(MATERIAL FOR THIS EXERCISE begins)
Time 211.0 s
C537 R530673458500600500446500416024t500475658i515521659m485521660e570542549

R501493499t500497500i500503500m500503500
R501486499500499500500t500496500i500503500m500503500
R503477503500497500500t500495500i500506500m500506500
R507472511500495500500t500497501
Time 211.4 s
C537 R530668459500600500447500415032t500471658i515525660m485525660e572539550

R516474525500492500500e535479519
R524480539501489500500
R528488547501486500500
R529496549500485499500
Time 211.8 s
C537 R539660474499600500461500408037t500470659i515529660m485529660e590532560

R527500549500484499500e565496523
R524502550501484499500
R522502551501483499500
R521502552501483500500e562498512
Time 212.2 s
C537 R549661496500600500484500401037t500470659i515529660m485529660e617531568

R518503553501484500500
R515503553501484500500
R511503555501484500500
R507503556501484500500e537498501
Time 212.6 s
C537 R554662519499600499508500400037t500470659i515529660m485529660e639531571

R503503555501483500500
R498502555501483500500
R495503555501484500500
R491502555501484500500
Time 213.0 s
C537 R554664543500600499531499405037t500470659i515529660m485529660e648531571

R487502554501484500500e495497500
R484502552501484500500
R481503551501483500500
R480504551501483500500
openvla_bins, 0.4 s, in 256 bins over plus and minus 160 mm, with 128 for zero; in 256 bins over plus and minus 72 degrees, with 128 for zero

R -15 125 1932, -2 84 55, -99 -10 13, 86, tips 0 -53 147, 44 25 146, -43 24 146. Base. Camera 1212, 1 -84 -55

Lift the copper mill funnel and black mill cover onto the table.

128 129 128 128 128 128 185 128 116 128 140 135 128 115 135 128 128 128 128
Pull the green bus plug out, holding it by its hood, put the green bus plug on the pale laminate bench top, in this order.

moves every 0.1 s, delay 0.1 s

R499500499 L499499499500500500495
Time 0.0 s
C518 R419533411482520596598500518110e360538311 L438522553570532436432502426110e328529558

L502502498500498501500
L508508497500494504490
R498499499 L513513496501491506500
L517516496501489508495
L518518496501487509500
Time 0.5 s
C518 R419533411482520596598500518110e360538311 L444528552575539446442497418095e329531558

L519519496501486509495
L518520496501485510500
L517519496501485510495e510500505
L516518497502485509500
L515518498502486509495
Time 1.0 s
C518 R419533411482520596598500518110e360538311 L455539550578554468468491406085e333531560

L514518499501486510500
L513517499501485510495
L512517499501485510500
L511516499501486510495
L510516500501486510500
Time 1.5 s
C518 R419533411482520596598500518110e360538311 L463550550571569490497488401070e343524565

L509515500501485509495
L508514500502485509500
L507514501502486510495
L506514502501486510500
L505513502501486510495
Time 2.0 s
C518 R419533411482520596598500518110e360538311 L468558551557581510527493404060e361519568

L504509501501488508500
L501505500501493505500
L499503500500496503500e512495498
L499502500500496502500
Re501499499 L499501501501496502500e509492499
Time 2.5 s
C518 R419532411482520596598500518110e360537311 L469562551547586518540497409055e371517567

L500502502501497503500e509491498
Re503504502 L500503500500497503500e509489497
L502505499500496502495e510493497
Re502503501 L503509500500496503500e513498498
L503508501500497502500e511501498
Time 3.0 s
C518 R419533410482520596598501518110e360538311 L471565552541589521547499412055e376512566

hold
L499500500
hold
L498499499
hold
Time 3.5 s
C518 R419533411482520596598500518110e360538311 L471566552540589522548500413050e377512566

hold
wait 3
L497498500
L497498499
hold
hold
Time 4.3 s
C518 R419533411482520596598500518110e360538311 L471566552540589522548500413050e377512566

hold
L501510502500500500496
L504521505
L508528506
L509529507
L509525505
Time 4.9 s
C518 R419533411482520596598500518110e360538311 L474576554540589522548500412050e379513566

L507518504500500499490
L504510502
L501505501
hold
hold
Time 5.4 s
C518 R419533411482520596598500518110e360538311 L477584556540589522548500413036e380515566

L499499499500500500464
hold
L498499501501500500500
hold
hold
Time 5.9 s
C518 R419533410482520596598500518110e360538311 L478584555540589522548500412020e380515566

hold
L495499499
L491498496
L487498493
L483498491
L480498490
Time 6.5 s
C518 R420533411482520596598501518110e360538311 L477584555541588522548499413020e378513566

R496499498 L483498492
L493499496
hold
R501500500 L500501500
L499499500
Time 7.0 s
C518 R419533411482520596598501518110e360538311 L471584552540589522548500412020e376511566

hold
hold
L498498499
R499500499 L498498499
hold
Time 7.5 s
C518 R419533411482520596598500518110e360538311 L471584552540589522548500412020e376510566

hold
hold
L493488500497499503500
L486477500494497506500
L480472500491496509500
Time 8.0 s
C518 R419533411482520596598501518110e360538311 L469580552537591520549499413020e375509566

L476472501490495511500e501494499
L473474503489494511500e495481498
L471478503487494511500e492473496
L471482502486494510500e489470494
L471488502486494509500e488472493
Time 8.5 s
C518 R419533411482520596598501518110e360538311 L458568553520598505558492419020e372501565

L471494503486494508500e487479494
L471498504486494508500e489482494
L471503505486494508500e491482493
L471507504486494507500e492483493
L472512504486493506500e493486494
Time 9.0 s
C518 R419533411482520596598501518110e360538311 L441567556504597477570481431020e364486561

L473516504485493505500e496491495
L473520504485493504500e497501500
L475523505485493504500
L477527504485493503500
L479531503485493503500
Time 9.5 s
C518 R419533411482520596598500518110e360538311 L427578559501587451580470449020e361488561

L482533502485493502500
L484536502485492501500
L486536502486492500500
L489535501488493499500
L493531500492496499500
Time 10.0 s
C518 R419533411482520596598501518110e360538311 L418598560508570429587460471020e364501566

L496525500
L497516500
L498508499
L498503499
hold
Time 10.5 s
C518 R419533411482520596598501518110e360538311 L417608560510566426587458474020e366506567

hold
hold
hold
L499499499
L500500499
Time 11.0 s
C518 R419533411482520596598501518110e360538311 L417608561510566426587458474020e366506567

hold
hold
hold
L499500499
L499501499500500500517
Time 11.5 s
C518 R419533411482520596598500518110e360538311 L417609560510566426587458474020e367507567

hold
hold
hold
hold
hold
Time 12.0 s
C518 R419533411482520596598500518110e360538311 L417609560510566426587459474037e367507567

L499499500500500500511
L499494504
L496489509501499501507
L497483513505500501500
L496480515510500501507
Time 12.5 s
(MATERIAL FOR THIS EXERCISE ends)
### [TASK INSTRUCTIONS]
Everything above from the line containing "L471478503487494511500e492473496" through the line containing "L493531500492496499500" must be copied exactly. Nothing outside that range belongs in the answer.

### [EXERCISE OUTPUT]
L471478503487494511500e492473496
L471482502486494510500e489470494
L471488502486494509500e488472493
Time 8.5 s
C518 R419533411482520596598501518110e360538311 L458568553520598505558492419020e372501565

L471494503486494508500e487479494
L471498504486494508500e489482494
L471503505486494508500e491482493
L471507504486494507500e492483493
L472512504486493506500e493486494
Time 9.0 s
C518 R419533411482520596598501518110e360538311 L441567556504597477570481431020e364486561

L473516504485493505500e496491495
L473520504485493504500e497501500
L475523505485493504500
L477527504485493503500
L479531503485493503500
Time 9.5 s
C518 R419533411482520596598500518110e360538311 L427578559501587451580470449020e361488561

L482533502485493502500
L484536502485492501500
L486536502486492500500
L489535501488493499500
L493531500492496499500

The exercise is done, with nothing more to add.